To be sure, this image of the Supreme Court does not align with the one most Americans hold. The image of the court as a vanguard of liberty and justice, protecting those who are disadvantaged, oppressed or treated unjustly, stems from its own rebranding during the civil rights era. The court instrumentalized this era to recast itself as “colorblind,” strategically using race-neutral language to accommodate demands for civil, economic and racial justice while simultaneously using it as a shield to maintain racial domination. “White supremacy,” according to Nancy Heitzeg, professor of sociology at St. Catherine University, “once writ large in the law via slavery and Jim Crow segregation, was removed from its legalized pedestal with the Civil Rights Act of 1964, The Voting Rights Act of 1965 and finally, The Fair Housing Act of 1968.” Though the law became race neutral, she cautions us, the court’s institutionalized racism “remains merely transformed with its systemic foundations intact.”
What’s more, the conservative highjacking of the court by religious fundamentalists means constitutional law is being reshaped through the lens of Christian Dominionism (defined by Frederick Clarkson of Political Research Associates as the belief that Christians are called by God to exercise dominion over every aspect of society by taking control of political and cultural institutions). White Christian dominionists believe that the U.S. is a fundamentally Christian nation and, therefore, that they have the authority to enact religious supremacy. This was stated by Justice Samuel Alito at a summit convened in July by Notre Dame Law School’s Religious Liberty Initiative. During his speech, Alito made a call to arms on behalf of Christian dominionism, stating: “The challenge for those who want to protect religious liberty in the United States, Europe and other similar places is to convince people who are not religious that religious liberty is worth special protection.” Pope Francis, echoing Alito’s words, stated that religious liberty “remains one of America’s most precious possessions,” adding that “all are called to be vigilant … to preserve and defend that freedom from everything that would threaten or compromise it.”

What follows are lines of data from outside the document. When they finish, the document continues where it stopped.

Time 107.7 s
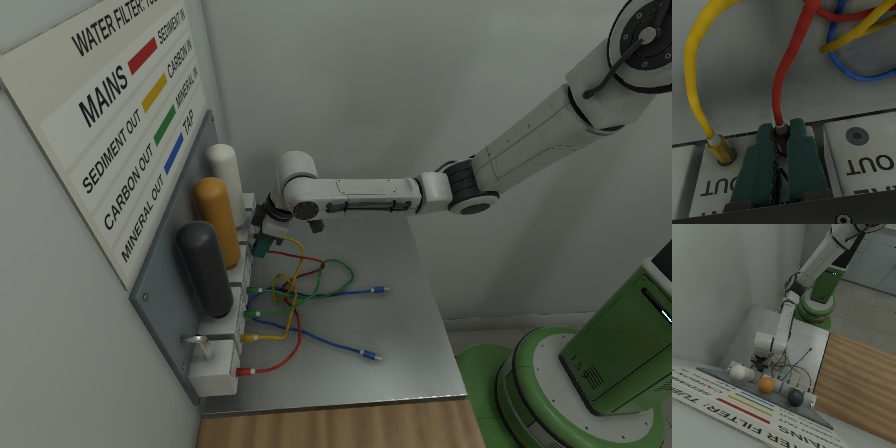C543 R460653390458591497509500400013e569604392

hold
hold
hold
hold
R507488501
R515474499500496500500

Religious liberty is not what is being criticized here but rather the euphemistic use of the phrase to mean white Christian dominionism. Perilously, the Republican Party’s desire to strengthen white supremacist ideology through religious fundamentalism is succeeding insofar as the court’s most recent rulings — Dobbs, NYSRPA and Vega — are restructuring constitutional doctrine to reflect the interests of white Christian nationalists.
To be sure, Democratic leaders recently introduced a bill to establish term limits for Supreme Court justices, a measure Republicans have opposed. They have revived calls to reform the court by increasing the number of justices. This strategy is being presented as a necessary yet reasonable measure to ensure fair and unbiased judicial reviews. But this push to reform the Supreme Court risks distracting attention from the racist origins of the court and what Keeanga-Yamahtta Taylor describes as the “Court’s undemocratic role in U.S. society.” Acknowledging the court’s fundamental role as a white-dominated national defense agency makes recent rulings look less extreme and more in line with the court’s prime mission of defending white power.
Instead of pushing merely to expand the Supreme Court by adding more justices, we should strip it of its authority by shrinking its jurisdiction and its outsized power over our lives. Better yet, we should be asking ourselves, what steps can we begin taking toward abolishing it?